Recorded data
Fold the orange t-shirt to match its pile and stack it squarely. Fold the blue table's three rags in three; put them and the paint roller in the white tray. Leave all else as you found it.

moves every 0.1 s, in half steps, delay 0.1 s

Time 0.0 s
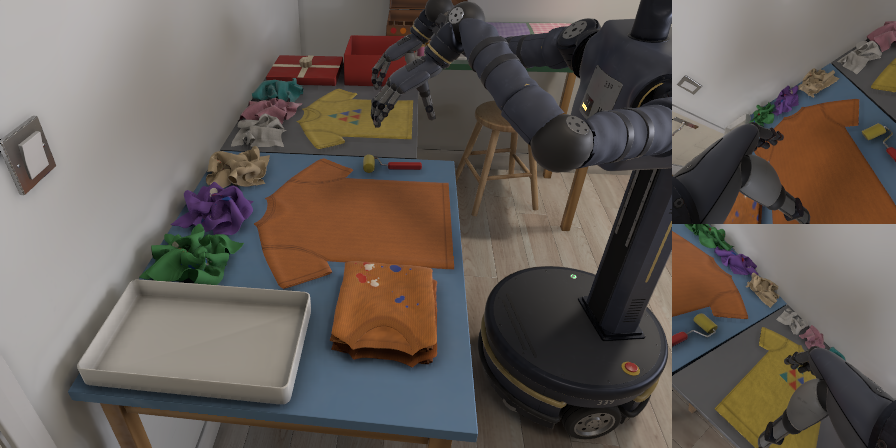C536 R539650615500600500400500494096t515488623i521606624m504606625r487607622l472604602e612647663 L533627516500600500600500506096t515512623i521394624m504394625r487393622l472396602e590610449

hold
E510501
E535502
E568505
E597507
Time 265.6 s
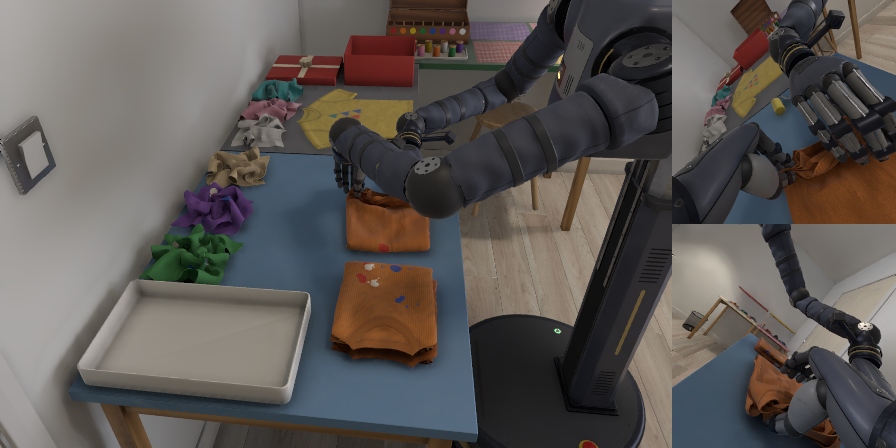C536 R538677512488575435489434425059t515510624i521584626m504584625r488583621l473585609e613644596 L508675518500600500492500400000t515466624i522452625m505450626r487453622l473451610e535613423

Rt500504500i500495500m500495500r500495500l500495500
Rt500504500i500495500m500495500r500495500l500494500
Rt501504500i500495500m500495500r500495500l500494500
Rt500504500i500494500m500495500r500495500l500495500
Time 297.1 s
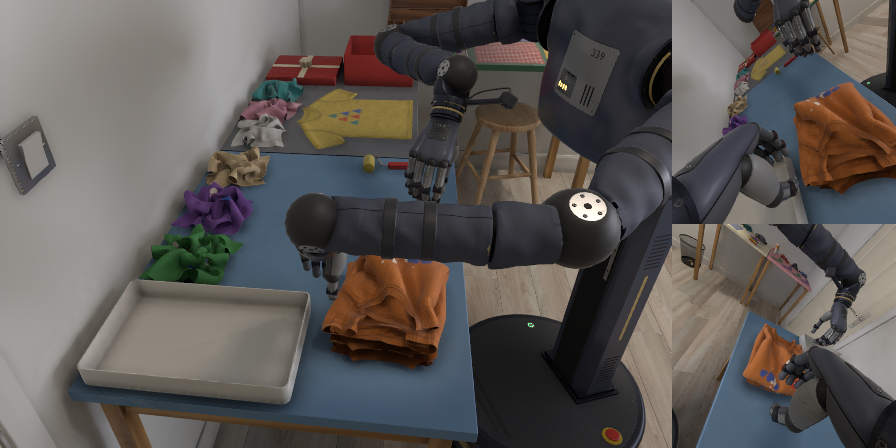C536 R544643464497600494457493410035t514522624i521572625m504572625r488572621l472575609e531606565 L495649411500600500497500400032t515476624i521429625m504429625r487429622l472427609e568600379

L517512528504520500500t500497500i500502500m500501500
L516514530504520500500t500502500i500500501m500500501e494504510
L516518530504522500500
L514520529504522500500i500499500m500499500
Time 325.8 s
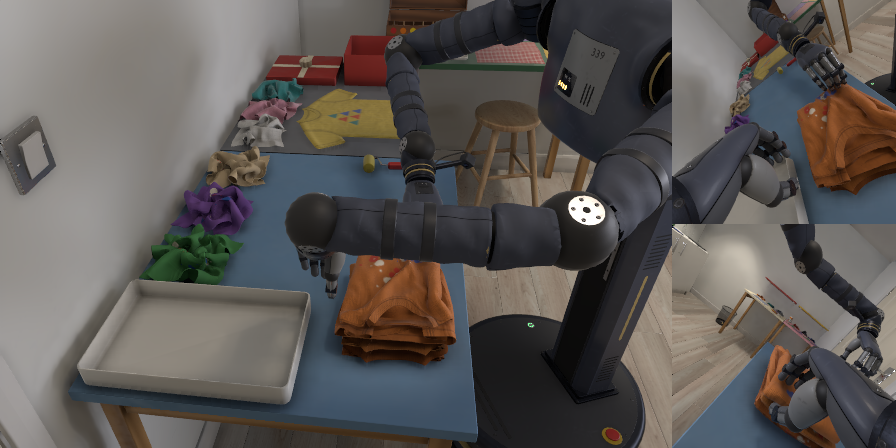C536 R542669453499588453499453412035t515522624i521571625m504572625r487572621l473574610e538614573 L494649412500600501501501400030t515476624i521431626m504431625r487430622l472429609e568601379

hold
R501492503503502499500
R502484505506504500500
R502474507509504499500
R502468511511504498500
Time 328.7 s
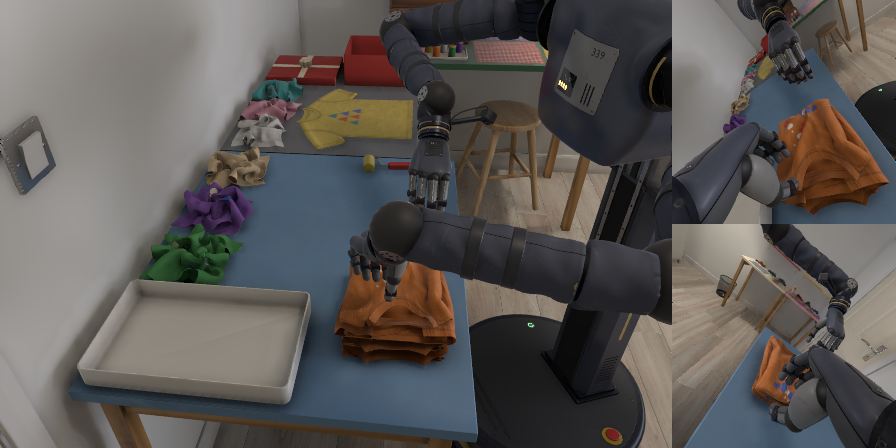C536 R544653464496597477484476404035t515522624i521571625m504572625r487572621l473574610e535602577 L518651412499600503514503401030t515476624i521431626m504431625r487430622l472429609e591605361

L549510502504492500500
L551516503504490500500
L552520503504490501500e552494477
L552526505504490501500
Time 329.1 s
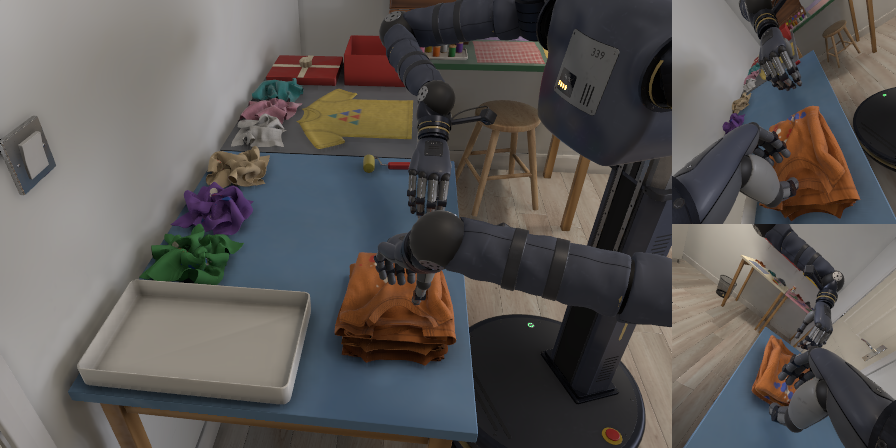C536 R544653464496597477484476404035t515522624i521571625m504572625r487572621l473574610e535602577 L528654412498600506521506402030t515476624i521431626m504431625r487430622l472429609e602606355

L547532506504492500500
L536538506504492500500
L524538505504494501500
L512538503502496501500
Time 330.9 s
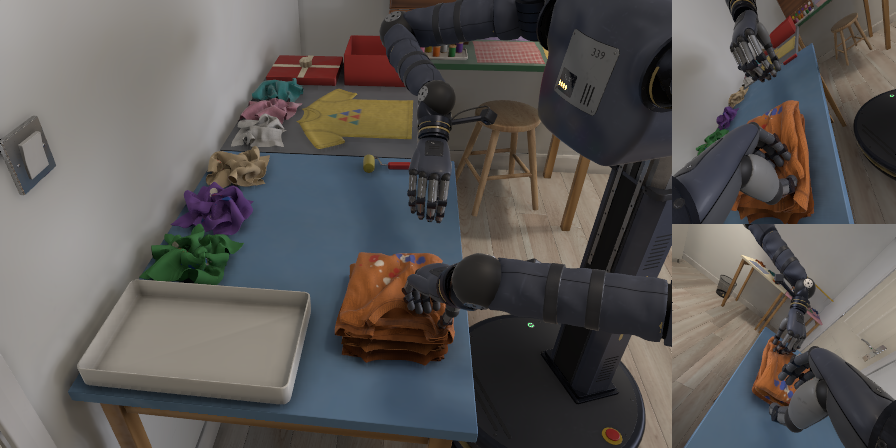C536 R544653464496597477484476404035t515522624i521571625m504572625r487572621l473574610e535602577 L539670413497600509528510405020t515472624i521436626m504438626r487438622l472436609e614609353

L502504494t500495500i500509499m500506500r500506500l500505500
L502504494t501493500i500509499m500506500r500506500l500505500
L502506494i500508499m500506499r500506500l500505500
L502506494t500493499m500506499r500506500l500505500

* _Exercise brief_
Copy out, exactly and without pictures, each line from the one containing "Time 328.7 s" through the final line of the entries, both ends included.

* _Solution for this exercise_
Time 328.7 s
C536 R544653464496597477484476404035t515522624i521571625m504572625r487572621l473574610e535602577 L518651412499600503514503401030t515476624i521431626m504431625r487430622l472429609e591605361

L549510502504492500500
L551516503504490500500
L552520503504490501500e552494477
L552526505504490501500
Time 329.1 s
C536 R544653464496597477484476404035t515522624i521571625m504572625r487572621l473574610e535602577 L528654412498600506521506402030t515476624i521431626m504431625r487430622l472429609e602606355

L547532506504492500500
L536538506504492500500
L524538505504494501500
L512538503502496501500
Time 330.9 s
C536 R544653464496597477484476404035t515522624i521571625m504572625r487572621l473574610e535602577 L539670413497600509528510405020t515472624i521436626m504438626r487438622l472436609e614609353

L502504494t500495500i500509499m500506500r500506500l500505500
L502504494t501493500i500509499m500506500r500506500l500505500
L502506494i500508499m500506499r500506500l500505500
L502506494t500493499m500506499r500506500l500505500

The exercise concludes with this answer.